In aim 1, we will search for neural correlates of adult multisensory plasticity in single cortical neuron activity and population responses from the dorsal medial superior temporal area (MSTd) and ventral intraparietal area (VIP).
In aim 2, we will search for direct links between neuronal activity and multisensory plasticity using reversible chemical inactivation.

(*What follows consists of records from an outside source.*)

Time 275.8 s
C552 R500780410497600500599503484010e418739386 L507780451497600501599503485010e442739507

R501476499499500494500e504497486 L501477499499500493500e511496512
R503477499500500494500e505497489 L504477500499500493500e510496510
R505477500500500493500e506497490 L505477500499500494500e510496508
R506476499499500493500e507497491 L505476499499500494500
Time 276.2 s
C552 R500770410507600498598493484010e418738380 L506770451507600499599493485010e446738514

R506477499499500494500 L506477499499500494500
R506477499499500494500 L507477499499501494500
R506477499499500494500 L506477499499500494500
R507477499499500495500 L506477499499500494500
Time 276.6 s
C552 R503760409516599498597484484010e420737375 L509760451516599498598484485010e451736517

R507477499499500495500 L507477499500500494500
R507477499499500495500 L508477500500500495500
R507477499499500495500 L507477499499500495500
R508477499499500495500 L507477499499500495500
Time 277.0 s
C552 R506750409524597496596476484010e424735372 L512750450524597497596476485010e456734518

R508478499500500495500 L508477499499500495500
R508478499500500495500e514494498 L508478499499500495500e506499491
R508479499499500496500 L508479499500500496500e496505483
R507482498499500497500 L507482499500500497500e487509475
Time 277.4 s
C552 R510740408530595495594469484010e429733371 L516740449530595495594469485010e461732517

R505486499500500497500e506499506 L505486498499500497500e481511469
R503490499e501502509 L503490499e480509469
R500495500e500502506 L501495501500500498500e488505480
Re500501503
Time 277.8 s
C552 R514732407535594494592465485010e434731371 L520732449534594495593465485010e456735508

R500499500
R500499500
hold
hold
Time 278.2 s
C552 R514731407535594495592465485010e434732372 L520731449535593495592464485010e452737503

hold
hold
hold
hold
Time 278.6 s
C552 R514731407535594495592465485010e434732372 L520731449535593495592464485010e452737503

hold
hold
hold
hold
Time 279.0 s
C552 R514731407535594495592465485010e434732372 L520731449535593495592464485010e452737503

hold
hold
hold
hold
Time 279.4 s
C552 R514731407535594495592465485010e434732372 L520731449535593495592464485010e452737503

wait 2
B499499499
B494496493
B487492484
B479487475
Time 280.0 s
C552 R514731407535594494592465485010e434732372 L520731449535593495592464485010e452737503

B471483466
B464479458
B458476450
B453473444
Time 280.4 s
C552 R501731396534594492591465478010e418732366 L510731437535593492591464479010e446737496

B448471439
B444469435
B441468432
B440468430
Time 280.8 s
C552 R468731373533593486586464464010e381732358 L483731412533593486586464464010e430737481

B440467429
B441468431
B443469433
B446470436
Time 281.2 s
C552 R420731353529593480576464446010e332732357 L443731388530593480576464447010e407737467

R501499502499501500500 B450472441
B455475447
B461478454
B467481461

The aims outlined here test the hypothesis that unsupervised plasticity occurs in the relatively low- level multisensory cortical area MSTd, whereas supervised plasticity occurs in higher-level multisensory VIP, an area thought closer to where the perceptual decisions that guide behavior are formed. Results from aim 1 about neuronal tuning curve shifts, choice probabilities and noise correlations will be used to compute population thresholds as well as simulate specific cortical lesions. These model simulations will be directly compared with the inactivation experiments in aim 2, thus providing novel information about neural decoding. Results from these experiments are critical for understanding the neural basis of multisensory plasticity, a fundamental operation our brain performs throughout our lives. Our combined use of psychophysics, single cell and population responses, causal manipulations while monitoring perception, as well as computational modeling, represents a state-of-the-art approach and ensures substantial successes.
Representations of a single stimulus via multiple sensory modalities normally combine to form a coherent, unified percept, but conflicts between them can cause physical discomfort. A disagreement between visually perceived self-movement and vestibular cues can lead to motion sickness, characterized by dizziness, fatigue, nausea, and vomiting, but neural correlates remain unknown. The experiments proposed here aim at filling a very notable gap in knowledge, important for understanding the plasticity of visual-vestibular interactions during sensory conflict.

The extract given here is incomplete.